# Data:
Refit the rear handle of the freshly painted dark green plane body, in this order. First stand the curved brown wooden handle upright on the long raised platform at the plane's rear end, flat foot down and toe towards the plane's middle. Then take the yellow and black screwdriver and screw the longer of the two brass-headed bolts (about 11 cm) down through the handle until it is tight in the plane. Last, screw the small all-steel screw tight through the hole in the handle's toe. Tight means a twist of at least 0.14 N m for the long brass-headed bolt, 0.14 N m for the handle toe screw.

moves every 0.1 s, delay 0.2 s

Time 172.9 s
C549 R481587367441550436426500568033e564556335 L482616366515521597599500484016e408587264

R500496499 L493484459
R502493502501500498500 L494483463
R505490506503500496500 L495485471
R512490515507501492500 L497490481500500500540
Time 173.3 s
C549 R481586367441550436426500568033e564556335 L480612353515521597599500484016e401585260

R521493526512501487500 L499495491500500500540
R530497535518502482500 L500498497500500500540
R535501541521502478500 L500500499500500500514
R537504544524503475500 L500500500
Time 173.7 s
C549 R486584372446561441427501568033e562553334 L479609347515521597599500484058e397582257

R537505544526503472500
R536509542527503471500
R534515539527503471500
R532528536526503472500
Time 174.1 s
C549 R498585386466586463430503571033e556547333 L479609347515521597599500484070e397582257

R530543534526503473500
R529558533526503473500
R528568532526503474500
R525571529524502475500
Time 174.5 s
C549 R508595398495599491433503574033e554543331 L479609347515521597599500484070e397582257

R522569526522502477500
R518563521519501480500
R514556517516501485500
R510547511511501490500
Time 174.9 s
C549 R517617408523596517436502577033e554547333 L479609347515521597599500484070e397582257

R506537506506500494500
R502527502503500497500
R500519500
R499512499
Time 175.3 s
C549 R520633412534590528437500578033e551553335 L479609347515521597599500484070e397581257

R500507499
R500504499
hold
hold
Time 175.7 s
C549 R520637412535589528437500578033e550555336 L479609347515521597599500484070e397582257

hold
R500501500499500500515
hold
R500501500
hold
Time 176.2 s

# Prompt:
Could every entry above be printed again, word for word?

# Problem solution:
Refit the rear handle of the freshly painted dark green plane body, in this order. First stand the curved brown wooden handle upright on the long raised platform at the plane's rear end, flat foot down and toe towards the plane's middle. Then take the yellow and black screwdriver and screw the longer of the two brass-headed bolts (about 11 cm) down through the handle until it is tight in the plane. Last, screw the small all-steel screw tight through the hole in the handle's toe. Tight means a twist of at least 0.14 N m for the long brass-headed bolt, 0.14 N m for the handle toe screw.

moves every 0.1 s, delay 0.2 s

Time 172.9 s
C549 R481587367441550436426500568033e564556335 L482616366515521597599500484016e408587264

R500496499 L493484459
R502493502501500498500 L494483463
R505490506503500496500 L495485471
R512490515507501492500 L497490481500500500540
Time 173.3 s
C549 R481586367441550436426500568033e564556335 L480612353515521597599500484016e401585260

R521493526512501487500 L499495491500500500540
R530497535518502482500 L500498497500500500540
R535501541521502478500 L500500499500500500514
R537504544524503475500 L500500500
Time 173.7 s
C549 R486584372446561441427501568033e562553334 L479609347515521597599500484058e397582257

R537505544526503472500
R536509542527503471500
R534515539527503471500
R532528536526503472500
Time 174.1 s
C549 R498585386466586463430503571033e556547333 L479609347515521597599500484070e397582257

R530543534526503473500
R529558533526503473500
R528568532526503474500
R525571529524502475500
Time 174.5 s
C549 R508595398495599491433503574033e554543331 L479609347515521597599500484070e397582257

R522569526522502477500
R518563521519501480500
R514556517516501485500
R510547511511501490500
Time 174.9 s
C549 R517617408523596517436502577033e554547333 L479609347515521597599500484070e397582257

R506537506506500494500
R502527502503500497500
R500519500
R499512499
Time 175.3 s
C549 R520633412534590528437500578033e551553335 L479609347515521597599500484070e397581257

R500507499
R500504499
hold
hold
Time 175.7 s
C549 R520637412535589528437500578033e550555336 L479609347515521597599500484070e397582257

hold
R500501500499500500515
hold
R500501500
hold
Time 176.2 s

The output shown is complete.